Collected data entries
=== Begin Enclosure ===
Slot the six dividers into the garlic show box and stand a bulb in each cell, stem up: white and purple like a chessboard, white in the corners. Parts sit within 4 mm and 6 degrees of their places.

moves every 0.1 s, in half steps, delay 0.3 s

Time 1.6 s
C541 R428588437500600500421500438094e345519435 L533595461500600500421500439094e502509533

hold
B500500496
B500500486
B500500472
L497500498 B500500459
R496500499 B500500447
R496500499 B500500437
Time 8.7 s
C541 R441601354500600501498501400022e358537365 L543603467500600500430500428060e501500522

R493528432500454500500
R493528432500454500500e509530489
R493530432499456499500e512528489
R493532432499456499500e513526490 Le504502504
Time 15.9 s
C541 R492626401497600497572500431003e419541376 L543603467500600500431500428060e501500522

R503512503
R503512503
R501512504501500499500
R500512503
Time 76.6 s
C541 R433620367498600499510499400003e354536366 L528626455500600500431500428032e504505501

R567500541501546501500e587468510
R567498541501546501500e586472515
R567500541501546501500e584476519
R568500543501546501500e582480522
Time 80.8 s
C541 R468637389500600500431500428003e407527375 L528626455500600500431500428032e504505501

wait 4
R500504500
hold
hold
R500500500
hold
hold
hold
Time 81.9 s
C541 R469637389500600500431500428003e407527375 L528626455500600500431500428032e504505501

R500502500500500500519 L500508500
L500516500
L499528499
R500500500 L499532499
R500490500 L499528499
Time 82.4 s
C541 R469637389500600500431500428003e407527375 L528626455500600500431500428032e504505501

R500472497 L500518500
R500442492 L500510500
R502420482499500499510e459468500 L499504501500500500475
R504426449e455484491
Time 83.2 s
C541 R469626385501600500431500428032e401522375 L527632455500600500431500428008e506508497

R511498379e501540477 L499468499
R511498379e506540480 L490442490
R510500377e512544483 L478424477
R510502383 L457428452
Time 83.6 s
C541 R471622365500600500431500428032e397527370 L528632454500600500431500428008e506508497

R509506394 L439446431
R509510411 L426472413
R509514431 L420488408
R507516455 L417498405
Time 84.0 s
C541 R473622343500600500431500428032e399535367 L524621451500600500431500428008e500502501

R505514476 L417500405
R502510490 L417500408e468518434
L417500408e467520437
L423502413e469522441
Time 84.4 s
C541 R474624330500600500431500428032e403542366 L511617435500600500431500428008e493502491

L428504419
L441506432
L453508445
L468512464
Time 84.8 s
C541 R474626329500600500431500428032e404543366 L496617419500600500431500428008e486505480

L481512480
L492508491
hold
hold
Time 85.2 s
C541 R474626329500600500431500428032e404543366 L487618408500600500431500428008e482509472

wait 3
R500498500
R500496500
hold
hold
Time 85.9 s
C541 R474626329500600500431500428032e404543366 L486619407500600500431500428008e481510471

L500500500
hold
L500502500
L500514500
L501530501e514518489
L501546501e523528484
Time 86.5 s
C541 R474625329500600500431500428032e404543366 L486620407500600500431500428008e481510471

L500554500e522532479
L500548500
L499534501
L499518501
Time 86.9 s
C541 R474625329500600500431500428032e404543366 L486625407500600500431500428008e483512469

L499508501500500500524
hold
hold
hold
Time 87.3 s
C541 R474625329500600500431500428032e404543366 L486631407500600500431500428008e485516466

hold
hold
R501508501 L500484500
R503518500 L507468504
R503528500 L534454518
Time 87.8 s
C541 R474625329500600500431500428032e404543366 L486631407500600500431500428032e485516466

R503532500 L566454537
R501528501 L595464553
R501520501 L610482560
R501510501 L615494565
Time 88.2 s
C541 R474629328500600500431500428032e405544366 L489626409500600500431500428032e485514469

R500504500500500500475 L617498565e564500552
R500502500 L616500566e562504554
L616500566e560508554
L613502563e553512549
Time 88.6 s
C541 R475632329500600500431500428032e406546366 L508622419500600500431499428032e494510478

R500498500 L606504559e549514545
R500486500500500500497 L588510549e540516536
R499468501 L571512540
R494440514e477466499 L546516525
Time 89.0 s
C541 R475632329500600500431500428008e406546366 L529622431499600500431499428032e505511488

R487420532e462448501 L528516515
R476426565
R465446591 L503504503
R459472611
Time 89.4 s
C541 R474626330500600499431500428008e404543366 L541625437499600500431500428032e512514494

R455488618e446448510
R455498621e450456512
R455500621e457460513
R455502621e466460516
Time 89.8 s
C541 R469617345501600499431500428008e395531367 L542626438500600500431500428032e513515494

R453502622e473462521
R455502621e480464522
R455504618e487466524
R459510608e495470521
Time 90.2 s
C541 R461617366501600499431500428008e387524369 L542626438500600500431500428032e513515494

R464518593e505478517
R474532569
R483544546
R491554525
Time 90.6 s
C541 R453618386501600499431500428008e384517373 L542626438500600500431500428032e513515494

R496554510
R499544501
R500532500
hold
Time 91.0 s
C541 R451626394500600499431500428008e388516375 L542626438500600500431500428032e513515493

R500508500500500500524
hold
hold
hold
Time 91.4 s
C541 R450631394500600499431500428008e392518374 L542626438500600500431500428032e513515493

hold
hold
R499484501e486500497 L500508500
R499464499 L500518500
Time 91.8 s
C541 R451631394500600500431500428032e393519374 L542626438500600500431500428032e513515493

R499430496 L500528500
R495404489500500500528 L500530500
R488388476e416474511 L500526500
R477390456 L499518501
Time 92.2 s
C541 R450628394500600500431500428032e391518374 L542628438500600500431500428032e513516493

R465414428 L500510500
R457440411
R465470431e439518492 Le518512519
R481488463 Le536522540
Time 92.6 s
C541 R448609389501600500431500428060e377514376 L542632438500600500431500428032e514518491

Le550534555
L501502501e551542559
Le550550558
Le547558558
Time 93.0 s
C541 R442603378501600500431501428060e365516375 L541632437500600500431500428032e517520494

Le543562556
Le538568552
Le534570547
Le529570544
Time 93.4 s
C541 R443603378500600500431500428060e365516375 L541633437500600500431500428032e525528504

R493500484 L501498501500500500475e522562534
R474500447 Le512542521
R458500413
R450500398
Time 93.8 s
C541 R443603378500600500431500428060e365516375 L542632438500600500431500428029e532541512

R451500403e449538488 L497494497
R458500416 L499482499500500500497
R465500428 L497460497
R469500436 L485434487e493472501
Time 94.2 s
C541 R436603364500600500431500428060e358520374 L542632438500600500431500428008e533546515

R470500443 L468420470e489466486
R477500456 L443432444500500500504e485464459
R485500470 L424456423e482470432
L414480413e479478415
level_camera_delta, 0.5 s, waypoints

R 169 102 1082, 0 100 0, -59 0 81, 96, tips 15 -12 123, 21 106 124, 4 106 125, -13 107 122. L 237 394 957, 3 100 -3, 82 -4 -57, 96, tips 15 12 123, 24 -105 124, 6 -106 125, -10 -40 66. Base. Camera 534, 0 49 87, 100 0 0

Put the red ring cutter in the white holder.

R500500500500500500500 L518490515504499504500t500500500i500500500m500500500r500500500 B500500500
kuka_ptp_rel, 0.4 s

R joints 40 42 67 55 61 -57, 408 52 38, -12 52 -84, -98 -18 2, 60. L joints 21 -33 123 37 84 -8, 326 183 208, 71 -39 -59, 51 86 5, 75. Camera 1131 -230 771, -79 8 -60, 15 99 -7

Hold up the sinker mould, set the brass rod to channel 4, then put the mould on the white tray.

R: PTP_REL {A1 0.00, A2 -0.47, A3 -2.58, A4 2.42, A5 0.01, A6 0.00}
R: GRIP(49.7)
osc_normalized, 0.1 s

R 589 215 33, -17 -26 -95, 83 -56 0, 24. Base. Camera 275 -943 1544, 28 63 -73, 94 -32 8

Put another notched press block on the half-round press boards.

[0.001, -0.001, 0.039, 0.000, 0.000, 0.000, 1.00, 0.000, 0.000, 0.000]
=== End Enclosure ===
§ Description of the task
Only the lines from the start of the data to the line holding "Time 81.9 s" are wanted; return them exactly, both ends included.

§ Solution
Slot the six dividers into the garlic show box and stand a bulb in each cell, stem up: white and purple like a chessboard, white in the corners. Parts sit within 4 mm and 6 degrees of their places.

moves every 0.1 s, in half steps, delay 0.3 s

Time 1.6 s
C541 R428588437500600500421500438094e345519435 L533595461500600500421500439094e502509533

hold
B500500496
B500500486
B500500472
L497500498 B500500459
R496500499 B500500447
R496500499 B500500437
Time 8.7 s
C541 R441601354500600501498501400022e358537365 L543603467500600500430500428060e501500522

R493528432500454500500
R493528432500454500500e509530489
R493530432499456499500e512528489
R493532432499456499500e513526490 Le504502504
Time 15.9 s
C541 R492626401497600497572500431003e419541376 L543603467500600500431500428060e501500522

R503512503
R503512503
R501512504501500499500
R500512503
Time 76.6 s
C541 R433620367498600499510499400003e354536366 L528626455500600500431500428032e504505501

R567500541501546501500e587468510
R567498541501546501500e586472515
R567500541501546501500e584476519
R568500543501546501500e582480522
Time 80.8 s
C541 R468637389500600500431500428003e407527375 L528626455500600500431500428032e504505501

wait 4
R500504500
hold
hold
R500500500
hold
hold
hold
Time 81.9 s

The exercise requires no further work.